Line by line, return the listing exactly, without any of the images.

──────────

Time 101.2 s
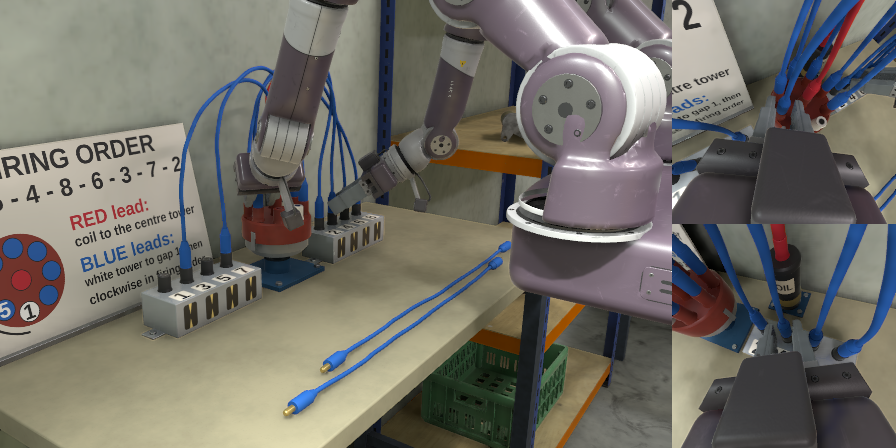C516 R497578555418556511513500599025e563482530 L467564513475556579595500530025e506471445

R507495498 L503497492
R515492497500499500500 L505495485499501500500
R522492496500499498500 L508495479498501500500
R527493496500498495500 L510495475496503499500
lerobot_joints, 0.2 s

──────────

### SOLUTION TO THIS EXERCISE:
Time 101.2 s
C516 R497578555418556511513500599025e563482530 L467564513475556579595500530025e506471445

R507495498 L503497492
R515492497500499500500 L505495485499501500500
R522492496500499498500 L508495479498501500500
R527493496500498495500 L510495475496503499500
lerobot_joints, 0.2 s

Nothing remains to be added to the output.